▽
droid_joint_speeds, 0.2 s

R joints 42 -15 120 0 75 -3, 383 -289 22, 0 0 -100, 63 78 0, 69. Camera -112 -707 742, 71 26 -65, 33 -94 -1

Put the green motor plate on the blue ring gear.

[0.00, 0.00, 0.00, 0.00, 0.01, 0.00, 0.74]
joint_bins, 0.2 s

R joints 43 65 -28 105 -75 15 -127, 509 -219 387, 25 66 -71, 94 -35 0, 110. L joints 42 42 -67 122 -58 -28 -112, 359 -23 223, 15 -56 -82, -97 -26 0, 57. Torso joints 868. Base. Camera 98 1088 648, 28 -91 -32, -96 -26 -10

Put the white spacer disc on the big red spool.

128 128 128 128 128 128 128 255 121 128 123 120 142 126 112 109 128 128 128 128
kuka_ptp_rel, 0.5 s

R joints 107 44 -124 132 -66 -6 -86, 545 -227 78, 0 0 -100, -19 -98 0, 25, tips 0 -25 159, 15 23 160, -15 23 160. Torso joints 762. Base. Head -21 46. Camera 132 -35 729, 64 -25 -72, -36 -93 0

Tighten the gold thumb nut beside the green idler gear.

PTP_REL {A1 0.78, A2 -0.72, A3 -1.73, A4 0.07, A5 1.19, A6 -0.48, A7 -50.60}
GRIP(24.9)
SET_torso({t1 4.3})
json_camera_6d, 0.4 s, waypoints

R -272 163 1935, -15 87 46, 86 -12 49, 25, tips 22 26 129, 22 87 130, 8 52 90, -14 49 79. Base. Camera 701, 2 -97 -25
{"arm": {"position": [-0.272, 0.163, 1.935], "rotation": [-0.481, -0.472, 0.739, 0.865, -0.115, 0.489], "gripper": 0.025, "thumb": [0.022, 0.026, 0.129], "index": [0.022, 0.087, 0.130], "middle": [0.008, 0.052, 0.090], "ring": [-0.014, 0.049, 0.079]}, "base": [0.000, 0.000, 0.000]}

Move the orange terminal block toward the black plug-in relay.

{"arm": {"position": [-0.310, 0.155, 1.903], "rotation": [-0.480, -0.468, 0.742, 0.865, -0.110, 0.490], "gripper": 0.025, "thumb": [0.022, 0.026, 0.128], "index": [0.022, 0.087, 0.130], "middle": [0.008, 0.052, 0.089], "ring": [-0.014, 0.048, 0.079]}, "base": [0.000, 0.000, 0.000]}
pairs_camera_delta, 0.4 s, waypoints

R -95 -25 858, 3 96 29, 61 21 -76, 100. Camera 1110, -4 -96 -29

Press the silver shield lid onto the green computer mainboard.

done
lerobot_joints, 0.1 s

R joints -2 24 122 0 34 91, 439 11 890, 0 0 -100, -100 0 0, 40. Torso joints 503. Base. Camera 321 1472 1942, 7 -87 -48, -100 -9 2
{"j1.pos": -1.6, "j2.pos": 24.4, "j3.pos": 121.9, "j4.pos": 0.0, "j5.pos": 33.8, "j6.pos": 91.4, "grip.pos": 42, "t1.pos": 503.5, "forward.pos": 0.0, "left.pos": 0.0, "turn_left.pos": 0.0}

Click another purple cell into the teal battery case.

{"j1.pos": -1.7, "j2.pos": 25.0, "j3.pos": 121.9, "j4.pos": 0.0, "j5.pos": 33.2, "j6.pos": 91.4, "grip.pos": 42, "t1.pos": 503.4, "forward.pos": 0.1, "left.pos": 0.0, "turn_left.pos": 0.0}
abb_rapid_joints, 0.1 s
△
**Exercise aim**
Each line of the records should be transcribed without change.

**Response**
droid_joint_speeds, 0.2 s

R joints 42 -15 120 0 75 -3, 383 -289 22, 0 0 -100, 63 78 0, 69. Camera -112 -707 742, 71 26 -65, 33 -94 -1

Put the green motor plate on the blue ring gear.

[0.00, 0.00, 0.00, 0.00, 0.01, 0.00, 0.74]
joint_bins, 0.2 s

R joints 43 65 -28 105 -75 15 -127, 509 -219 387, 25 66 -71, 94 -35 0, 110. L joints 42 42 -67 122 -58 -28 -112, 359 -23 223, 15 -56 -82, -97 -26 0, 57. Torso joints 868. Base. Camera 98 1088 648, 28 -91 -32, -96 -26 -10

Put the white spacer disc on the big red spool.

128 128 128 128 128 128 128 255 121 128 123 120 142 126 112 109 128 128 128 128
kuka_ptp_rel, 0.5 s

R joints 107 44 -124 132 -66 -6 -86, 545 -227 78, 0 0 -100, -19 -98 0, 25, tips 0 -25 159, 15 23 160, -15 23 160. Torso joints 762. Base. Head -21 46. Camera 132 -35 729, 64 -25 -72, -36 -93 0

Tighten the gold thumb nut beside the green idler gear.

PTP_REL {A1 0.78, A2 -0.72, A3 -1.73, A4 0.07, A5 1.19, A6 -0.48, A7 -50.60}
GRIP(24.9)
SET_torso({t1 4.3})
json_camera_6d, 0.4 s, waypoints

R -272 163 1935, -15 87 46, 86 -12 49, 25, tips 22 26 129, 22 87 130, 8 52 90, -14 49 79. Base. Camera 701, 2 -97 -25
{"arm": {"position": [-0.272, 0.163, 1.935], "rotation": [-0.481, -0.472, 0.739, 0.865, -0.115, 0.489], "gripper": 0.025, "thumb": [0.022, 0.026, 0.129], "index": [0.022, 0.087, 0.130], "middle": [0.008, 0.052, 0.090], "ring": [-0.014, 0.049, 0.079]}, "base": [0.000, 0.000, 0.000]}

Move the orange terminal block toward the black plug-in relay.

{"arm": {"position": [-0.310, 0.155, 1.903], "rotation": [-0.480, -0.468, 0.742, 0.865, -0.110, 0.490], "gripper": 0.025, "thumb": [0.022, 0.026, 0.128], "index": [0.022, 0.087, 0.130], "middle": [0.008, 0.052, 0.089], "ring": [-0.014, 0.048, 0.079]}, "base": [0.000, 0.000, 0.000]}
pairs_camera_delta, 0.4 s, waypoints

R -95 -25 858, 3 96 29, 61 21 -76, 100. Camera 1110, -4 -96 -29

Press the silver shield lid onto the green computer mainboard.

done
lerobot_joints, 0.1 s

R joints -2 24 122 0 34 91, 439 11 890, 0 0 -100, -100 0 0, 40. Torso joints 503. Base. Camera 321 1472 1942, 7 -87 -48, -100 -9 2
{"j1.pos": -1.6, "j2.pos": 24.4, "j3.pos": 121.9, "j4.pos": 0.0, "j5.pos": 33.8, "j6.pos": 91.4, "grip.pos": 42, "t1.pos": 503.5, "forward.pos": 0.0, "left.pos": 0.0, "turn_left.pos": 0.0}

Click another purple cell into the teal battery case.

{"j1.pos": -1.7, "j2.pos": 25.0, "j3.pos": 121.9, "j4.pos": 0.0, "j5.pos": 33.2, "j6.pos": 91.4, "grip.pos": 42, "t1.pos": 503.4, "forward.pos": 0.1, "left.pos": 0.0, "turn_left.pos": 0.0}
abb_rapid_joints, 0.1 s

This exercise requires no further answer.